An important concept in optical microscopy is the critical angle of reflection, which is a necessary factor to consider when choosing whether to use dry or oil immersion objectives to view a specimen at high magnification. Upon passing through a medium of higher refractive index into a medium of lower refractive index, the path taken by light waves is determined by the incident angle with respect to the boundary between the two media. This interactive tutorial explores the transition from refraction to total internal reflection as the angle of the incident wave is increased at constant refractive index.

The tutorial initializes with an incident light wave (represented by a sine function) emerging from a water-air interface at an incident angle of 30 degrees. At the interface, the light wave is refracted by the angle q(r) and passes through the air in a straight trajectory after being deviated. In order to operate the tutorial, use the Incident Angle slider to adjust the value of the incident light wave (impacting the interface) between a value of zero and 60 degrees. At the critical angle for the material through which the incident light ray propagates (48.75 degrees for the default material, water), the light will be totally internally reflected at the interface back into the material without passing through and undergoing refraction. The Wavelength slider can be employed to vary the wavelength of the incident, refracted, and reflected waves. After a specific medium has been examined, a new material having a different refractive index (and critical angle) can be selected from the Choose A Material pull-down menu. The refraction or reflection angle at the interface is continuously calculated using Snell's Law, and displayed beneath the sliders.

If the incident angle increases past a specific value (dependent upon the refractive index of the two media), it reaches a point at which the angle is so large that no light is refracted into the medium of lower refractive index, as illustrated in Figure 1. In this figure, individual light rays are represented by either red or yellow colored arrows moving from a medium of higher refractive index (n(2)) to one of lower refractive index (n(1)).

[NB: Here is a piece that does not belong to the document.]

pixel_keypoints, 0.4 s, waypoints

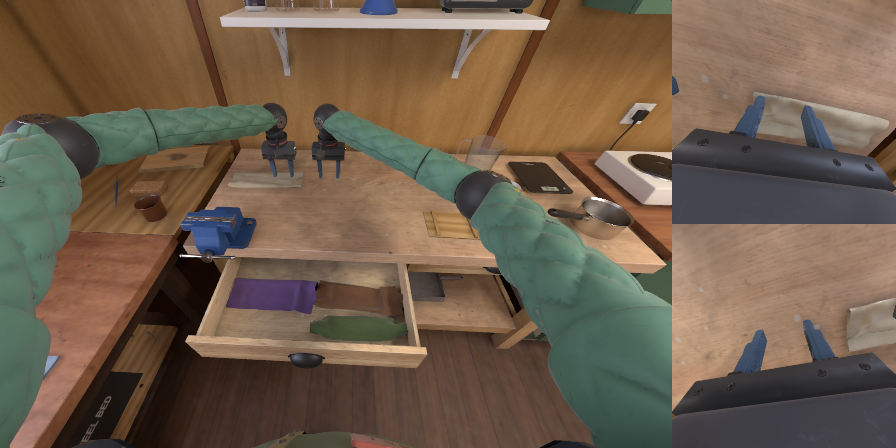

The angle of incidence for each individual light ray is denoted by the value i and the angle of refraction by the variable r. The four yellow light rays all have an angle of incidence (i) low enough to allow them to pass through the interface between the two media. However, the two red light rays have incident angles that exceed the critical angle of reflection (approximately 41 degrees for the water and air examples) and are reflected either into the boundary between the media or back into the higher refractive index medium.

The critical angle phenomenon takes place when the angle of refraction (angle r in Figure 1) becomes equal to 90 degrees and Snell's law reduces to:

sin(q) = n(1)/n(2)

where (q) is now termed the critical angle c. If the medium having a lesser refractive index is air (n = 1.00), the equation reduces to:

sin c = 1/n(2)

When the critical angle is exceeded for a particular light wave, it exhibits total internal reflection back into the medium. Usually the higher index medium is considered the internal medium, because air (having a refractive index of 1.0) is in most cases the surrounding, or external medium. This concept is especially critical in optical microscopy when attempting to image specimens with a medium other than air between the cover glass and the objective front lens. The most common immersion medium (other than air) is specialized oil having a refractive index equal to that of the glass used for the objective front lens element and the coverslip.

Contributing Authors

Robert T. Sutter, Thomas J. Fellers, and Michael W. Davidson - National High Magnetic Field Laboratory, 1800 East Paul Dirac Dr., The Florida State University, Tallahassee, Florida, 32310.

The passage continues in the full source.